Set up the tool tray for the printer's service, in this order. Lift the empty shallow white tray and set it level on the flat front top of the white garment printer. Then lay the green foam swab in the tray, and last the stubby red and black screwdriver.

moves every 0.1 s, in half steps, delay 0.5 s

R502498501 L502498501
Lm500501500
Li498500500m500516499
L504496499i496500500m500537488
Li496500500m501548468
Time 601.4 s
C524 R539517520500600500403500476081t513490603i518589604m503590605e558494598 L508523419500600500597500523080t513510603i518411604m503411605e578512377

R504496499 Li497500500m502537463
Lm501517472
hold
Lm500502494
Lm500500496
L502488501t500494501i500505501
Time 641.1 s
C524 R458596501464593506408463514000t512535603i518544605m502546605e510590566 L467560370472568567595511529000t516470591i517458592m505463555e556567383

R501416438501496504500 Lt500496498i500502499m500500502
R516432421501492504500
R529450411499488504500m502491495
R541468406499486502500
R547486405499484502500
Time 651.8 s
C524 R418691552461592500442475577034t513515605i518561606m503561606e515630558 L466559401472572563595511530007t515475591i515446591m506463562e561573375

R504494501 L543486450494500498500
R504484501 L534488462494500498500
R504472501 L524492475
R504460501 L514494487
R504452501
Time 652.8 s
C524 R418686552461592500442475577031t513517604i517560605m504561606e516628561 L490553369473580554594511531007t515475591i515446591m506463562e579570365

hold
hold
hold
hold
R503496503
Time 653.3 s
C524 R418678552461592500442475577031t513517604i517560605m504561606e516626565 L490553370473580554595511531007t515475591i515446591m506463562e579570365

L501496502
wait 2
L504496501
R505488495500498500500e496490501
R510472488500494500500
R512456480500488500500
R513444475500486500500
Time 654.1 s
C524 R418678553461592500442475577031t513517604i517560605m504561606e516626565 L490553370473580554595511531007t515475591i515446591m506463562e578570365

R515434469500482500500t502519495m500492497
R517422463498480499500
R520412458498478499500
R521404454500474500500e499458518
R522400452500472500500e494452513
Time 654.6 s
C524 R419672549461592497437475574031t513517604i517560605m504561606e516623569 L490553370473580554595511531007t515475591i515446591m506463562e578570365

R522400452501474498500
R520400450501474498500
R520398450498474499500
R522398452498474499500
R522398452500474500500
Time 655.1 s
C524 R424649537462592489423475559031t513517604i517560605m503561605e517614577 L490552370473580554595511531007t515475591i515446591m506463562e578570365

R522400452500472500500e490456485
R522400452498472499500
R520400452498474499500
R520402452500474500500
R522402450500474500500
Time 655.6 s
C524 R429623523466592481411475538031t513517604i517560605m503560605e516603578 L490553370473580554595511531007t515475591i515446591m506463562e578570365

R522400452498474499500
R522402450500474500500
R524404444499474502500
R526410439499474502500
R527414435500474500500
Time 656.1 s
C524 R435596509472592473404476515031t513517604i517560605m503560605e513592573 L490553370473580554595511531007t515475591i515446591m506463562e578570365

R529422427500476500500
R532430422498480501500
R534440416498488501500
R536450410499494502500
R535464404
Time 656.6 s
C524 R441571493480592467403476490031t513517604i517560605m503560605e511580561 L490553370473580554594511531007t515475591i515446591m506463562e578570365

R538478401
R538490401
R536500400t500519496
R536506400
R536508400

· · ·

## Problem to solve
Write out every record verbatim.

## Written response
Set up the tool tray for the printer's service, in this order. Lift the empty shallow white tray and set it level on the flat front top of the white garment printer. Then lay the green foam swab in the tray, and last the stubby red and black screwdriver.

moves every 0.1 s, in half steps, delay 0.5 s

R502498501 L502498501
Lm500501500
Li498500500m500516499
L504496499i496500500m500537488
Li496500500m501548468
Time 601.4 s
C524 R539517520500600500403500476081t513490603i518589604m503590605e558494598 L508523419500600500597500523080t513510603i518411604m503411605e578512377

R504496499 Li497500500m502537463
Lm501517472
hold
Lm500502494
Lm500500496
L502488501t500494501i500505501
Time 641.1 s
C524 R458596501464593506408463514000t512535603i518544605m502546605e510590566 L467560370472568567595511529000t516470591i517458592m505463555e556567383

R501416438501496504500 Lt500496498i500502499m500500502
R516432421501492504500
R529450411499488504500m502491495
R541468406499486502500
R547486405499484502500
Time 651.8 s
C524 R418691552461592500442475577034t513515605i518561606m503561606e515630558 L466559401472572563595511530007t515475591i515446591m506463562e561573375

R504494501 L543486450494500498500
R504484501 L534488462494500498500
R504472501 L524492475
R504460501 L514494487
R504452501
Time 652.8 s
C524 R418686552461592500442475577031t513517604i517560605m504561606e516628561 L490553369473580554594511531007t515475591i515446591m506463562e579570365

hold
hold
hold
hold
R503496503
Time 653.3 s
C524 R418678552461592500442475577031t513517604i517560605m504561606e516626565 L490553370473580554595511531007t515475591i515446591m506463562e579570365

L501496502
wait 2
L504496501
R505488495500498500500e496490501
R510472488500494500500
R512456480500488500500
R513444475500486500500
Time 654.1 s
C524 R418678553461592500442475577031t513517604i517560605m504561606e516626565 L490553370473580554595511531007t515475591i515446591m506463562e578570365

R515434469500482500500t502519495m500492497
R517422463498480499500
R520412458498478499500
R521404454500474500500e499458518
R522400452500472500500e494452513
Time 654.6 s
C524 R419672549461592497437475574031t513517604i517560605m504561606e516623569 L490553370473580554595511531007t515475591i515446591m506463562e578570365

R522400452501474498500
R520400450501474498500
R520398450498474499500
R522398452498474499500
R522398452500474500500
Time 655.1 s
C524 R424649537462592489423475559031t513517604i517560605m503561605e517614577 L490552370473580554595511531007t515475591i515446591m506463562e578570365

R522400452500472500500e490456485
R522400452498472499500
R520400452498474499500
R520402452500474500500
R522402450500474500500
Time 655.6 s
C524 R429623523466592481411475538031t513517604i517560605m503560605e516603578 L490553370473580554595511531007t515475591i515446591m506463562e578570365

R522400452498474499500
R522402450500474500500
R524404444499474502500
R526410439499474502500
R527414435500474500500
Time 656.1 s
C524 R435596509472592473404476515031t513517604i517560605m503560605e513592573 L490553370473580554595511531007t515475591i515446591m506463562e578570365

R529422427500476500500
R532430422498480501500
R534440416498488501500
R536450410499494502500
R535464404
Time 656.6 s
C524 R441571493480592467403476490031t513517604i517560605m503560605e511580561 L490553370473580554594511531007t515475591i515446591m506463562e578570365

R538478401
R538490401
R536500400t500519496
R536506400
R536508400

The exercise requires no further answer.